When we pulled the wagons into a copse of trees, there was no sign that anything had been disturbed. It took me a minute to get my bearings, but Kyle nudged me over to the right spot. I detected that he’d decided that this wealth should not belong to Sheriff Despain either and was happy that I was hiding it and not planning to use it. He was fine with getting enough money to live on and not disturbing anything else. He was a good man.

It took all day to load the Conestoga with the chests of gold and jewels and whatever else was there. There was no telling what was in some of the suitcases and trunks that had been stowed. Mostly they were lighter weight and probably contained some poor traveler’s clothing. But we moved everything. It looked like we were carting a wagon of household goods like any other settler. Even with the big Conestoga, we couldn’t clear the cave completely. We left suitcases and lighter items in the cave, assuming they would have less value. We couldn’t pull out in the dark, so we made camp to spend the night. I was wrapped in the arms of my lover and soul mate again.
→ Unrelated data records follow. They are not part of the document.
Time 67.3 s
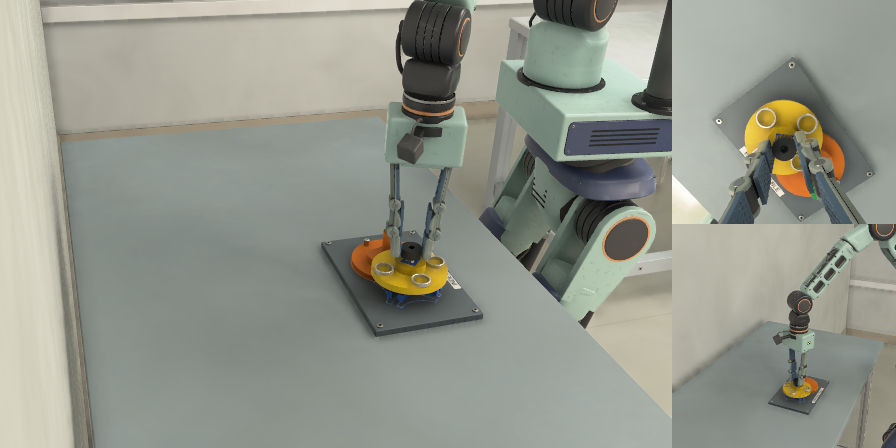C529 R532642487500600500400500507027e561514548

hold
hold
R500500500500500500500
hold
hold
“Well looky what we got here,” I heard behind me as I was tying the mules to the back of the wagon in the morning. We’d used them to help move things from the cave to the wagon and their packs were full. I turned to see Cal Despain holding a rifle. “Why is it that the cave is almost empty and you got a full wagon?”

I wasn’t too surprised to see the Sheriff, though I had hoped to be clean away from here before I had to deal with him. The fact that he was holding the rifle at an unwavering point to my chest, though, was unnerving. Laramie was unarmed and behind the Conestoga. Maybe she hadn’t been seen yet. My Winchester was under the seat.
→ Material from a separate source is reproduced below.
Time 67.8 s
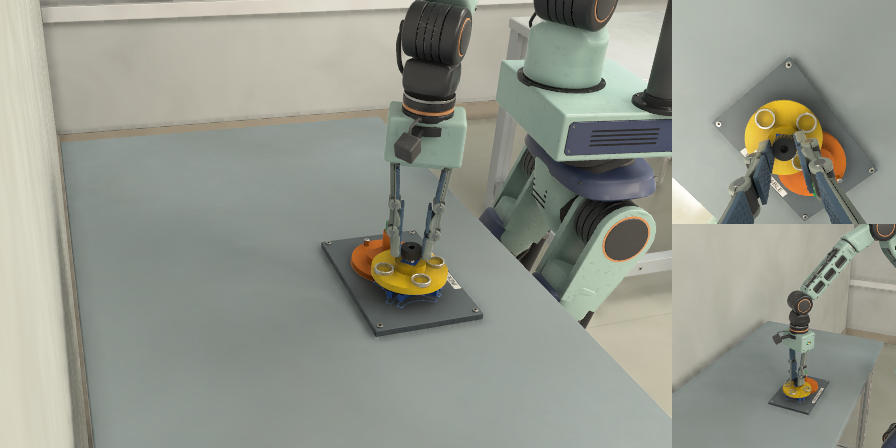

“Sheriff, two riders were scouting this area last time I was out here. You told me to move things over below Rawlins about five miles where there’s a cave nobody knows about. You even gived me a map.”

“You are full of more shit than a prize bull, boy. You know the order was bring it here and don’t come back. Looks like you decided you needed a wedding present. Or are you fooling around with that squaw you work for. She’s a little red, but I bet she’s got a prime cunt.”

I was getting pretty pissed and Kyle was ahead of me. Without realizing it, I’d loosened the safety strap on my right gun where Despain couldn’t see my hand.

“Stand straight and turn toward me, boy!” the Sheriff snapped. I did as ordered. I wanted to be in this position anyway. I now had my hand and my gun where I needed them. “Drop them gun belts!” I wore a gun on each hip, but each had its own belt. As a result, I could loosen my left gun and still have the right ready to draw. I kept watch on Despain as I felt the buckle loosen. I saw his eyes flick to the side as I tossed the belt to my left. My right flashed to my side and I fired before my mind had caught up with the action. I felt the sting in my gut. The Sheriff was falling backward, a hole in his chest as I was falling forward with my guts spilling out.

“I’m sorry, Kyle,” I whispered. “It wasn’t supposed to be like this.”

Laramie ran from her cover with my Winchester and put another round in the Sheriff’s head before she knelt beside me. I was fading fast.

“Kyle. Kyle, don’t die. I need you, Kyle,” she cried as she held me.

“Honey, listen. I ain’t got much time. I love you. I love you, but you gotta drag that son-of-a-bitch back into the farthest corner of the cave. His saddle, too. Set his horse free on the back range. I showed you where all this treasure has to go. You gotta take it there and never let anybody know about it. Do that for me Laramie honey. Our children and grandchildren depend on it. I love you.”

“Don’t go Kyle. I love you. I love you.”

I didn’t know what happened if you were time-traveling and your host died. The old prospector hadn’t known either. It looked like I was about to find out. I found myself pulling away from Kyle’s body and heard his voice one more time.